Nella via estrinseca dell'apoptosi la cellula termina il proprio percorso vitale a seguito di uno stimolo esterno recepito, solitamente, mediante un recettore di membrana. I fattori di necrosi tumorale, o TNF, sono le proteine che segnalano alla cellula di iniziare la via apoptotica. I recettori di membrana sono differenti ma tutti sembrano avere una struttura simile a FAS (CD95), un trimero transmembrana, che lega a sé il ligando-FAS iniziando, di fatto, il primo step apoptotico. In linea generale, i recettori appartengono alla classe dei recettori FAS. Al recettore è, generalmente, accompagnato un dominio transmembrana e un dominio DD (death domain o dominio della morte); al DD segue un adattatore che si interfaccia direttamente con le caspasi.

Via estrinseca dell'apoptosi

Via estrinseca dell'apoptosi.

 

La via estrinseca mediata da FAS viene operata attraverso l'attivazione della caspasi 8 che, dimerizzando, attiva mediante taglio proteolitico una caspasi 3 che, a sua volta interagisce con il complesso CAD/ICAD. Questo complesso, in forma di dimero è inattivo, ed è attivato dalla caspasi 3 che rimuove il dominio ICAD, che assolve un ruolo inibitorio nei confronti di CAD. CAD, a questo punto, opera un'azione di lisi del DNA.

Le caspasi, normalmente presenti nella cellula sotto forma di pro-caspasi, sono attivate mediante una serie di reazioni enzimatiche a cascata che determinano, come ultimo passo, l'attivazione di una caspasi esecutrice. La ragione per la quale esiste sia la cascata, sia un enzima poco attivo quale la pro-caspasi, è da ricercare nel delicato ruolo che le proteine apoptotiche appena elencate possiedono. Se venisse, erroneamente, attivata la cascata apoptotica la cellula andrebbe incontro a morte certa. Pertanto il meccanismo è finemente regolato e bilanciato.
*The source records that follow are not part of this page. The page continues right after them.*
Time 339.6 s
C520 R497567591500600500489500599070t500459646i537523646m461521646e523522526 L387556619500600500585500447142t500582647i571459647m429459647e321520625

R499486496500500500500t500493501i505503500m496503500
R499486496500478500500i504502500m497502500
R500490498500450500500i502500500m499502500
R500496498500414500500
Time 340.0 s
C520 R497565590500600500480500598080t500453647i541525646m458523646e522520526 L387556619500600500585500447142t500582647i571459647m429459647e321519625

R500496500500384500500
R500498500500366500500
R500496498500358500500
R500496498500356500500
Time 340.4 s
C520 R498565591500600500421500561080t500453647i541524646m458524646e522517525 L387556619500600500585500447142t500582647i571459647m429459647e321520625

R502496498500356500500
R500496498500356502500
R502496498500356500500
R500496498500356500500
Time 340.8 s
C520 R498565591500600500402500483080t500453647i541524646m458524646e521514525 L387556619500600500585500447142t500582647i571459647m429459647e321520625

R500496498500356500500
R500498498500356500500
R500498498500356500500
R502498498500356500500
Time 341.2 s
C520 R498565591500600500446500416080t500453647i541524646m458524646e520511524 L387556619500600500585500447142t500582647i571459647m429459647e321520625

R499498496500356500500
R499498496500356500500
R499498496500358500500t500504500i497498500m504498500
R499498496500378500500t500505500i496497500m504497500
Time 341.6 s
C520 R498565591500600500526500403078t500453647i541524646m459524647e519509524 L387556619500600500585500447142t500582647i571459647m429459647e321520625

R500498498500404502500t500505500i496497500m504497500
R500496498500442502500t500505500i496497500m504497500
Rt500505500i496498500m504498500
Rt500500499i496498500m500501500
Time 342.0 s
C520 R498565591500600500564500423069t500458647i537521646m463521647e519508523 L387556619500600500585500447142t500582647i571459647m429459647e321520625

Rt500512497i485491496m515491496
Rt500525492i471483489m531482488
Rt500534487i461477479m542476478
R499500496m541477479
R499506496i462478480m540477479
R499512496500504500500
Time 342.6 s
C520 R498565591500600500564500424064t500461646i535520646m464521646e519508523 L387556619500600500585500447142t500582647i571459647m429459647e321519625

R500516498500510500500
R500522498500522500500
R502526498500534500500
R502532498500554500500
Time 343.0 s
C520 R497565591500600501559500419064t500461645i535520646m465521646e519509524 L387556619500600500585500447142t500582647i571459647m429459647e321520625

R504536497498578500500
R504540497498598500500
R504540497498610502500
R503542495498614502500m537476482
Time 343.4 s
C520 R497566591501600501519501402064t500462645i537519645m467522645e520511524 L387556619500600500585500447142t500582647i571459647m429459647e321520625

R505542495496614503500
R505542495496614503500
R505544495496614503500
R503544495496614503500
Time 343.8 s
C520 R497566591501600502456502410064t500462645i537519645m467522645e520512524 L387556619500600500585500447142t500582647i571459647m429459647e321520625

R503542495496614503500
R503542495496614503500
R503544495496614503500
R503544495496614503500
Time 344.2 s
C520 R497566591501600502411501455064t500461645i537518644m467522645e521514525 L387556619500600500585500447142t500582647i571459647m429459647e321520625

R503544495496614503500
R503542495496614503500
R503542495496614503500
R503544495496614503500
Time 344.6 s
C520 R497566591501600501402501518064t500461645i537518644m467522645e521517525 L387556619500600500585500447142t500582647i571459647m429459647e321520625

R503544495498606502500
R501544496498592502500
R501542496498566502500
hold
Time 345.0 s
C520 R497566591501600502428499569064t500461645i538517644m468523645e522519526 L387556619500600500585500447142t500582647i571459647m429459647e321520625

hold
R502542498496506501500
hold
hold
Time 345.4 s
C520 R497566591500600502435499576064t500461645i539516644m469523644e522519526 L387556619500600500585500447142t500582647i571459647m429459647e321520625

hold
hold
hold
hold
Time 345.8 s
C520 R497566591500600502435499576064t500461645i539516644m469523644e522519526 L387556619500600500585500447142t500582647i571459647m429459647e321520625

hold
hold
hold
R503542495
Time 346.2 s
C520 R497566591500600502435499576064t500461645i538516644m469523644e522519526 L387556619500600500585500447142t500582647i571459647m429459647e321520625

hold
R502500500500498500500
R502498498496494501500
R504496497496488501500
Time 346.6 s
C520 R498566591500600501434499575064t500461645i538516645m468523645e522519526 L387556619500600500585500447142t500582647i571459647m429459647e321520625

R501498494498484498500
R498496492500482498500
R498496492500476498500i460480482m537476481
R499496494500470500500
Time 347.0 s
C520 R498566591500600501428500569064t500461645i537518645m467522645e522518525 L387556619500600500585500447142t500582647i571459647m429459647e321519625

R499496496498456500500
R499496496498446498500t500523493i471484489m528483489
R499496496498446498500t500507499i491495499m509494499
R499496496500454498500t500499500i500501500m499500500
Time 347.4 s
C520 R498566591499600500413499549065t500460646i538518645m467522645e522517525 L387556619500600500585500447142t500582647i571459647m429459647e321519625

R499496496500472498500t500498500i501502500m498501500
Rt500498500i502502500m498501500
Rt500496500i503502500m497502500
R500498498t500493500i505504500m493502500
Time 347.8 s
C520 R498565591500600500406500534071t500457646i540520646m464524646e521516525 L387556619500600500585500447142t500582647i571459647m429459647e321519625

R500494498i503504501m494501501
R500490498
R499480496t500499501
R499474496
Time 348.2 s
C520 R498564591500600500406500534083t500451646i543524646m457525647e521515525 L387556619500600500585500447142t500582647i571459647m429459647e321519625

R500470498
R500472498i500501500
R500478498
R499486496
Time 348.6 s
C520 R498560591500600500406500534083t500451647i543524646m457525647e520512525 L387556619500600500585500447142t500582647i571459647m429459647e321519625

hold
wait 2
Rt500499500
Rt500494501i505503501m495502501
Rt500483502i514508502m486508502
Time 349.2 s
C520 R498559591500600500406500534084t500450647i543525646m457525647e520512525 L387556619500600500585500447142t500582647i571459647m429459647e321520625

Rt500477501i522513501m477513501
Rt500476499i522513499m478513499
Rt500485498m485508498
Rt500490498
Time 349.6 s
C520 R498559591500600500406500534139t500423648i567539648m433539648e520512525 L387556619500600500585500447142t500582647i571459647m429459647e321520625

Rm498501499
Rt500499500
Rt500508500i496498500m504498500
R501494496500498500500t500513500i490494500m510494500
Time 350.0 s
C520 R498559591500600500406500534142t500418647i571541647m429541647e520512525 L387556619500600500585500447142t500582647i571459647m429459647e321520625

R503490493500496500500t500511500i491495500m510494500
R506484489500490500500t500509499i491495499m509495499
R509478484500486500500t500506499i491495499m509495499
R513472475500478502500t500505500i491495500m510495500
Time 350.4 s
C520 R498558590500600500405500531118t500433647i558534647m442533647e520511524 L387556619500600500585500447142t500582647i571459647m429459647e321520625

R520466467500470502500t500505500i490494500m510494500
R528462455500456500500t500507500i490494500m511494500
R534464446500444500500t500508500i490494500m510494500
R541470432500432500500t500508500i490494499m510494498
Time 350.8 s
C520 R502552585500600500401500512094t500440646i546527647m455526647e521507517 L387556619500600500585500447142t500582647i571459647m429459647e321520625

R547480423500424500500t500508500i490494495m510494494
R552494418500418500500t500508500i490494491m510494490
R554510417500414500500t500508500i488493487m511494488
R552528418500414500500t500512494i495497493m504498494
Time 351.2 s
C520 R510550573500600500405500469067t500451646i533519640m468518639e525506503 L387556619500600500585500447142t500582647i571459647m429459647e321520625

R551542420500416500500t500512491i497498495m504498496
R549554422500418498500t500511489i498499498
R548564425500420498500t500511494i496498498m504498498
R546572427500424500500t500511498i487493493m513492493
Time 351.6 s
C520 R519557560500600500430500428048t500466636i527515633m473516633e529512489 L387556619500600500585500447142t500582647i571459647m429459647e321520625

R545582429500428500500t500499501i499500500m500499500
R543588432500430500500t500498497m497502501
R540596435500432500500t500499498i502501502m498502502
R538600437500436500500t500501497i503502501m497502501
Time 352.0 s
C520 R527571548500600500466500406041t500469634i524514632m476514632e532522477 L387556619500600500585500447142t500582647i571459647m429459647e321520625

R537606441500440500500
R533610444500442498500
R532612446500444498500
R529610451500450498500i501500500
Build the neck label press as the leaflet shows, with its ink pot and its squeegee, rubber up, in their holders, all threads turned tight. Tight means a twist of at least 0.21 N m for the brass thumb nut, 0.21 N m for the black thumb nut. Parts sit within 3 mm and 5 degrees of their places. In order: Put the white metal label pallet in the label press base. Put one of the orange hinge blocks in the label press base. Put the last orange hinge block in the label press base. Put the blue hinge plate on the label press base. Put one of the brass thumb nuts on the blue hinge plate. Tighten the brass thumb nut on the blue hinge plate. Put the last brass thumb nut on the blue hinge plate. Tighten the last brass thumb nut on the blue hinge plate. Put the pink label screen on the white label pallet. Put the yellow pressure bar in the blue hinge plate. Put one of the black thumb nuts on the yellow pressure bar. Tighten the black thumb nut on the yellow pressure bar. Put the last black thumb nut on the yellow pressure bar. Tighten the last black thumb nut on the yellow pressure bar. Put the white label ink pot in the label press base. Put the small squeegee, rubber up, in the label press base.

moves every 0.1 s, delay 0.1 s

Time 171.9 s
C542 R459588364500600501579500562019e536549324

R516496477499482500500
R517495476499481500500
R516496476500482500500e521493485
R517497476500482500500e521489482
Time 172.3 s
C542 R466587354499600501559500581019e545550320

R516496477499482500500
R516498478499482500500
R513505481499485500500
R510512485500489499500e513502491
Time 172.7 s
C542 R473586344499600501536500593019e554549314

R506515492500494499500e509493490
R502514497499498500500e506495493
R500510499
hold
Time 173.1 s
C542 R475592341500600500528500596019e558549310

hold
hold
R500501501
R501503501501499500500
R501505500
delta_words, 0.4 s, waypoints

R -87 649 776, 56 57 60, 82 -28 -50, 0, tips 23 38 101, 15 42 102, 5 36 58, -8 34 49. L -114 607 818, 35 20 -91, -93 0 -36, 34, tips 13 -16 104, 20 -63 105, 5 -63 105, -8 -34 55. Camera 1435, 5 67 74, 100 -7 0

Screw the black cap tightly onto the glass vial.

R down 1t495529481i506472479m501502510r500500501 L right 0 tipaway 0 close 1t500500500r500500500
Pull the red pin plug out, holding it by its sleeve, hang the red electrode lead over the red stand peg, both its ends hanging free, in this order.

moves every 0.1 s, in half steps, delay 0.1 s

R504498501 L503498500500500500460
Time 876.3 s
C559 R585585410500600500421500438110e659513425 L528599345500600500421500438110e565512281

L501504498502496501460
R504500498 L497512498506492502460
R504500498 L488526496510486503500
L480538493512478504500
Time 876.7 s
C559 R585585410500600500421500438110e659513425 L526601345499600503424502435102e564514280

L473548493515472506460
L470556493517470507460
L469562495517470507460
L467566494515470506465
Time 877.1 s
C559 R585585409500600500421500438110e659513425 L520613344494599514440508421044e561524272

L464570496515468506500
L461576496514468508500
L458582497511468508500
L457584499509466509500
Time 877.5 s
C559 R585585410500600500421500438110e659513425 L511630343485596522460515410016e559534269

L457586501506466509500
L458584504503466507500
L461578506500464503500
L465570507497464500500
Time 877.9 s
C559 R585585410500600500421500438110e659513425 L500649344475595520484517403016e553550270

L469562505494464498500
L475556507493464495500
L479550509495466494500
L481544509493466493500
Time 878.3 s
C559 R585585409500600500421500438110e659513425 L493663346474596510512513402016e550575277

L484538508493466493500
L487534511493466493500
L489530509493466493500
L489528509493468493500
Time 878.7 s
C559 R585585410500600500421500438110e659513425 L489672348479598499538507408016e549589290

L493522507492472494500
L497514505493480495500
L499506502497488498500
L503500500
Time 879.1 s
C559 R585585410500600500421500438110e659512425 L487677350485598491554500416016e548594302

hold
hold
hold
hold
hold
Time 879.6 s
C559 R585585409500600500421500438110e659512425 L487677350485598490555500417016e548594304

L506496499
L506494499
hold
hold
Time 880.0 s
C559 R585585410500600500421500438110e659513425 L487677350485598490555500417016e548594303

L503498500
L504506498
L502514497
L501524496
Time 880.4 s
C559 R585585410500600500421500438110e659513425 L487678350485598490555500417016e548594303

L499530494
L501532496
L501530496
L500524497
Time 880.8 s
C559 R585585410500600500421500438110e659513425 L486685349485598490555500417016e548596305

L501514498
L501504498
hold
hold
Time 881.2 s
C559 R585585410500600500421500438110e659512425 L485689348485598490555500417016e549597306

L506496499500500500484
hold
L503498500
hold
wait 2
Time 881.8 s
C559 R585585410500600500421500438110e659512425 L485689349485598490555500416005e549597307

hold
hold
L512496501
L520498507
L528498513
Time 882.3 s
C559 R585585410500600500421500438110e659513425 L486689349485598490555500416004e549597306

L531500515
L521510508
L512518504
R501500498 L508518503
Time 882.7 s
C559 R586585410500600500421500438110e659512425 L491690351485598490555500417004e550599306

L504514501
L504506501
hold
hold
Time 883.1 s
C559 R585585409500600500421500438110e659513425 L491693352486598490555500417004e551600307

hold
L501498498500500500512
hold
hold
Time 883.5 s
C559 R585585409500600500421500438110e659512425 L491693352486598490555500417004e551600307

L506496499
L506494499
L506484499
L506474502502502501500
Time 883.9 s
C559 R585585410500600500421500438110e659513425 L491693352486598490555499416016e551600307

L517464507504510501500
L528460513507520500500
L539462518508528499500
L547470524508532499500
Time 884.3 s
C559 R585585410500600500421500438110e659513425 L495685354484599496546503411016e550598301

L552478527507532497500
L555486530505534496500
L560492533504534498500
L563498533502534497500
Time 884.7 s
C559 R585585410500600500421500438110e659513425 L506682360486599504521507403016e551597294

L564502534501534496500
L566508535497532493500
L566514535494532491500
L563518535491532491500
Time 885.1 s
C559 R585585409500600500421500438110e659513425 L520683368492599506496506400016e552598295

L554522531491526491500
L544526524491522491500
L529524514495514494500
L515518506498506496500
Via intrinseca dell'apoptosi

Nella via intrinseca il segnale che avvia l'apoptosi è prodotto internamente alla cellula. Gli eventi che stimolano l'apoptosi sono molti e variano dal danno ossidativo, ad esempio a seguito di esposizione a ossigeno, ad eccessivo accumulo di calcio, o anche al danno a livello del DNA. Attualmente non è chiaro come la cascata intrinseca possa attivarsi ma, probabilmente, è il risultato di un mancato equilibrio tra proteine pro-apoptotiche e proteine anti-apoptotiche presenti, ambedue, a livello del citoplasma. In questa logica, quando la seconda classe è inibita, le proteine pro-apoptotiche sembrano legarsi alla membrana del mitocondrio, formando un complesso che modifica la permeabilità della membrana. Il mitocondrio rilascia, a sua volta, delle molecole pro-apoptotiche, tra cui il citocromo c, che avviano la cascata apoptotica.